I found the “Why Not Valetudo” page on that site extremely persuasive. I would consider myself technically inclined. I also own a robot vacuum so I can spend more time doing important things that leverage my skills. Valetudo does not serve this mission.

Very impressive, but I disagree that this is the clear best choice for anywhere close to anyone.


Also, the first line in "Why Valetudo?"

> First of all, please do not try to convince people to use Valetudo.

A good realist position for such a project to take.


That is very refreshing.

Many geek hobbies like 3D printing and home automation are becoming full of unnecessarily smug evangelization if you're not using hivemind approved software and tools, even if it requires a lot more work to do.

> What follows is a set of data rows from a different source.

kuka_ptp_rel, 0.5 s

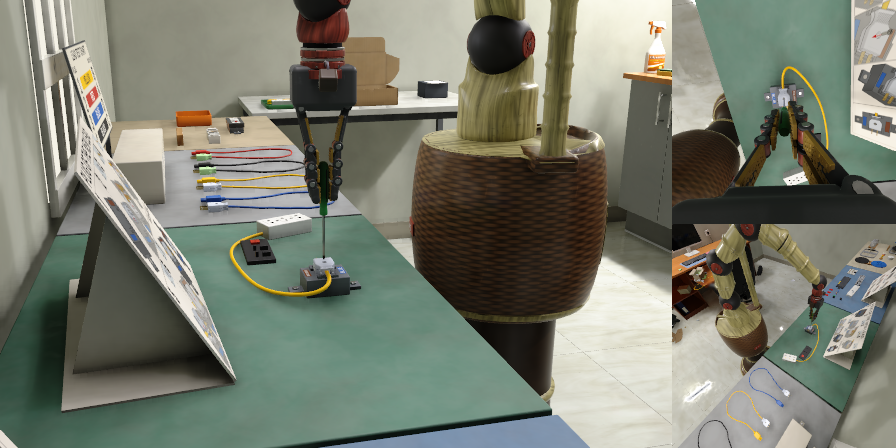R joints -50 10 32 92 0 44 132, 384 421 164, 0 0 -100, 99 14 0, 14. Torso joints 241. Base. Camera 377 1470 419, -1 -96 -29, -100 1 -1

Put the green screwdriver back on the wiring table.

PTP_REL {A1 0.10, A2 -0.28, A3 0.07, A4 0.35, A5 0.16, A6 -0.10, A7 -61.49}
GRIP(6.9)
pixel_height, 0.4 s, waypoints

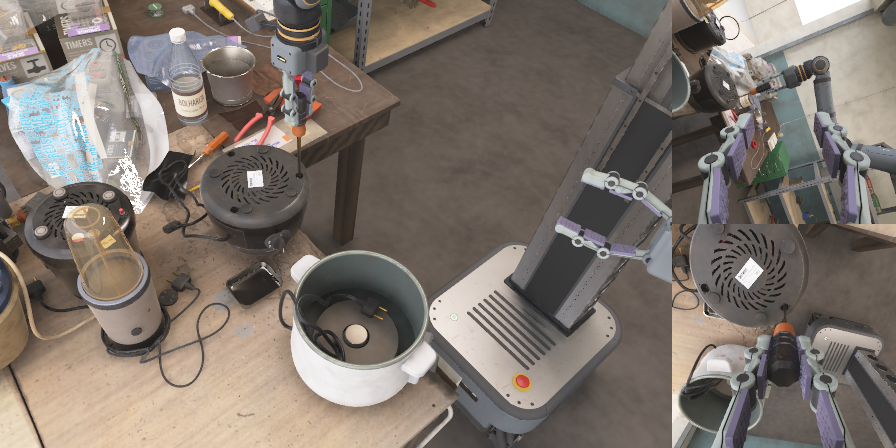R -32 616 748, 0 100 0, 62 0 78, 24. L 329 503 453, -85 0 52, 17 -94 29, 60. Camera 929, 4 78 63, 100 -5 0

It's nice to a see a project encourage their userbase to be realistic about what it is and refrain from trying to force it on everyone as the only acceptable way to use a robot vaccuum.


> Many geek hobbies like 3D printing and home automation are becoming full of unnecessarily smug evangelization if you're not using hivemind approved software and tools, even if it requires a lot more work to do.

A mix between gatekeeping and tribalism. Reasonable people realize that others who want to enjoy a hobby do not have to do the hobby the same way as they do, or make the "right" choices.


For anyone else wondering, "Why Not Valetudo" <https://valetudo.cloud/pages/general/why-not-valetudo.html> lists:

- all the same downsides as keeping the stock OS would have ("it's opinionated software", "it's not about you", and the last one "it's not a community" basically means "you can't tell me how to change my software and be confident I'll do it")

- that this fan project is not necessarily as polished as the original software (as I would have expected)

- Only supported robots are supported (as the author themselves say: duh)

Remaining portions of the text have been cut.